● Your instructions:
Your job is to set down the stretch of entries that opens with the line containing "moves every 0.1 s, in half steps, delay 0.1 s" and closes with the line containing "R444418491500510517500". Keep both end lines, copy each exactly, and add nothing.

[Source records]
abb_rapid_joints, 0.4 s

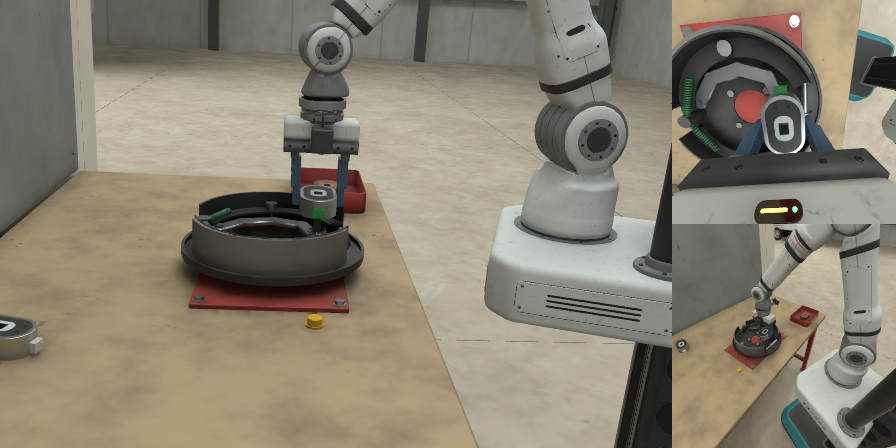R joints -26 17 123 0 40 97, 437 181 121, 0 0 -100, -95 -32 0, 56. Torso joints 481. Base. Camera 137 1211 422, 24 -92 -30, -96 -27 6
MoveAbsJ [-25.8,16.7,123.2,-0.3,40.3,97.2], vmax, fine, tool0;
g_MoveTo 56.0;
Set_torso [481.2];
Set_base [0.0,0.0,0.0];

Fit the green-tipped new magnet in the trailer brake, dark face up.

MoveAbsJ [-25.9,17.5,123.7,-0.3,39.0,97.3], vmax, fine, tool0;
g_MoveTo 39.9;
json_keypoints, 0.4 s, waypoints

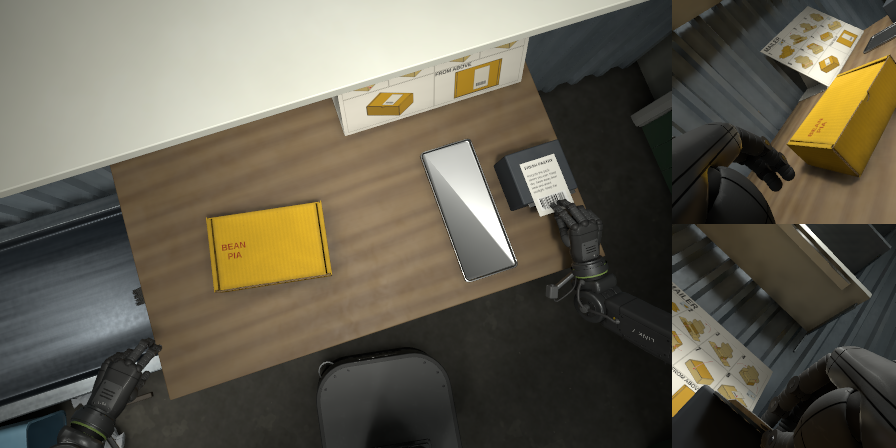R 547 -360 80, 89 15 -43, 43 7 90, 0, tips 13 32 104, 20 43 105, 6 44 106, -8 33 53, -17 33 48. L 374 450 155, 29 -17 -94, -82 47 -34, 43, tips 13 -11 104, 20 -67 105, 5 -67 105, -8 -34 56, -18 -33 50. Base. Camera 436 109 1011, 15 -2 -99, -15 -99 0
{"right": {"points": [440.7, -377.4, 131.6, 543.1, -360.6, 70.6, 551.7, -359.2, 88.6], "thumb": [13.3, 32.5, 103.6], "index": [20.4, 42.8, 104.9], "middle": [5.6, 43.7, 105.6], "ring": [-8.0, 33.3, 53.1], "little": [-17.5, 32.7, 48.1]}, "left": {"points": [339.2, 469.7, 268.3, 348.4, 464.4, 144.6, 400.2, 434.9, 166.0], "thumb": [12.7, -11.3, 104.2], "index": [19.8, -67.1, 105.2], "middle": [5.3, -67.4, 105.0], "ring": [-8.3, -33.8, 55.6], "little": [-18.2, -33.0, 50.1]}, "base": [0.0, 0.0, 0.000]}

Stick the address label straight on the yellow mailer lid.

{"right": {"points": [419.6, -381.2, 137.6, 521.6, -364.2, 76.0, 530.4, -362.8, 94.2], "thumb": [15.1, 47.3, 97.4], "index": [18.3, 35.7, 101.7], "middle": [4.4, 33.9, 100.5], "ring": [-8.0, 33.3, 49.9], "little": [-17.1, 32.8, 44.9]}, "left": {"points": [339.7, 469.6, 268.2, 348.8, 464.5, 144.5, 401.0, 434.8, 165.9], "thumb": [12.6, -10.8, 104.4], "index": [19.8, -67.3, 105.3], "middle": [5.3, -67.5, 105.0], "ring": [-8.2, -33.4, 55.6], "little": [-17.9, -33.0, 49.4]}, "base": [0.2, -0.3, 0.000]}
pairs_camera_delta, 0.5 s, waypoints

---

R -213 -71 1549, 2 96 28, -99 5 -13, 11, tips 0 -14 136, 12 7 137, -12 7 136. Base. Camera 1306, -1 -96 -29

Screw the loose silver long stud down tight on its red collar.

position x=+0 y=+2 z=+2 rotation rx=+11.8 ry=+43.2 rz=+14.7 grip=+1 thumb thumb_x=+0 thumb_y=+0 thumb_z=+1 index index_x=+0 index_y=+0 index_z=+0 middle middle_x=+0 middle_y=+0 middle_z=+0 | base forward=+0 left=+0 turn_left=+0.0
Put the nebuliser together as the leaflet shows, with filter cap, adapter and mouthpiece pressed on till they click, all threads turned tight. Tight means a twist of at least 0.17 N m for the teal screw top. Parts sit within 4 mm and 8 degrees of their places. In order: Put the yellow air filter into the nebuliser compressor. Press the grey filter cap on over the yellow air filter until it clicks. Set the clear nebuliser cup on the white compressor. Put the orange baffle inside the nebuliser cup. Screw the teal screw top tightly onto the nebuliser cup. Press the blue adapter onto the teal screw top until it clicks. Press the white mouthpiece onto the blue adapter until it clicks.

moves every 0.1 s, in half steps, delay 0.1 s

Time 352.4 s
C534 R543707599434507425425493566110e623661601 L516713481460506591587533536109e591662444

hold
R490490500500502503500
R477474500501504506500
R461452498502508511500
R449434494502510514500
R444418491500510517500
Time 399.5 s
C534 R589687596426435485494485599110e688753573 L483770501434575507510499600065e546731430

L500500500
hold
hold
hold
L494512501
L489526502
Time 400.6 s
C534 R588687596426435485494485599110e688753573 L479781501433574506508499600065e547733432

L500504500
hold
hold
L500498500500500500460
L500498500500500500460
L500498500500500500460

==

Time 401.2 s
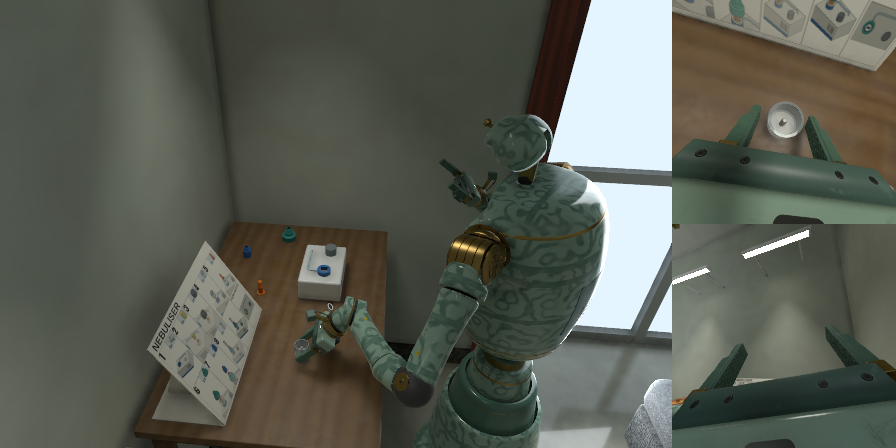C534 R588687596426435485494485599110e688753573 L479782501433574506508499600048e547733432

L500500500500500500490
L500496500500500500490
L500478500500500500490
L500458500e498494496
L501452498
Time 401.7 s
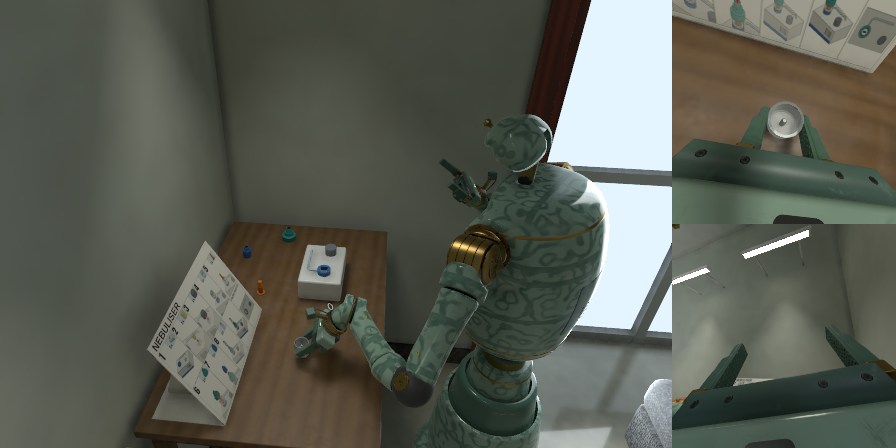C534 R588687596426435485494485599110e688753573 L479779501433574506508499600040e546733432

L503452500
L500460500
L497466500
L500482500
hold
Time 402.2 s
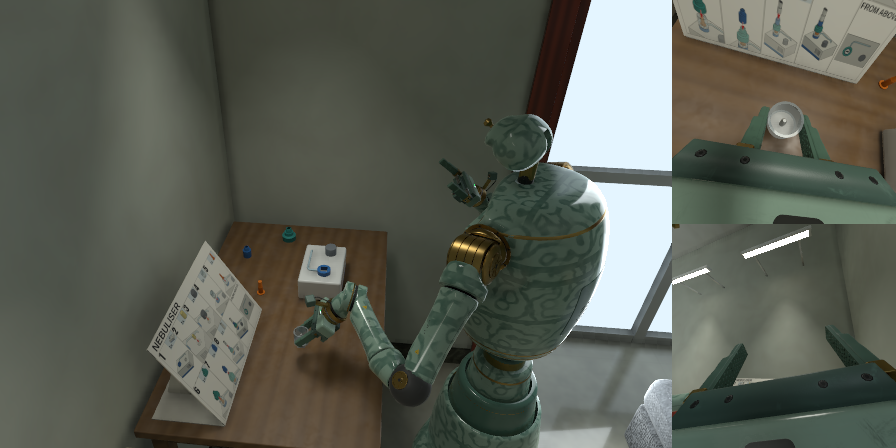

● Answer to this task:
moves every 0.1 s, in half steps, delay 0.1 s

Time 352.4 s
C534 R543707599434507425425493566110e623661601 L516713481460506591587533536109e591662444

hold
R490490500500502503500
R477474500501504506500
R461452498502508511500
R449434494502510514500
R444418491500510517500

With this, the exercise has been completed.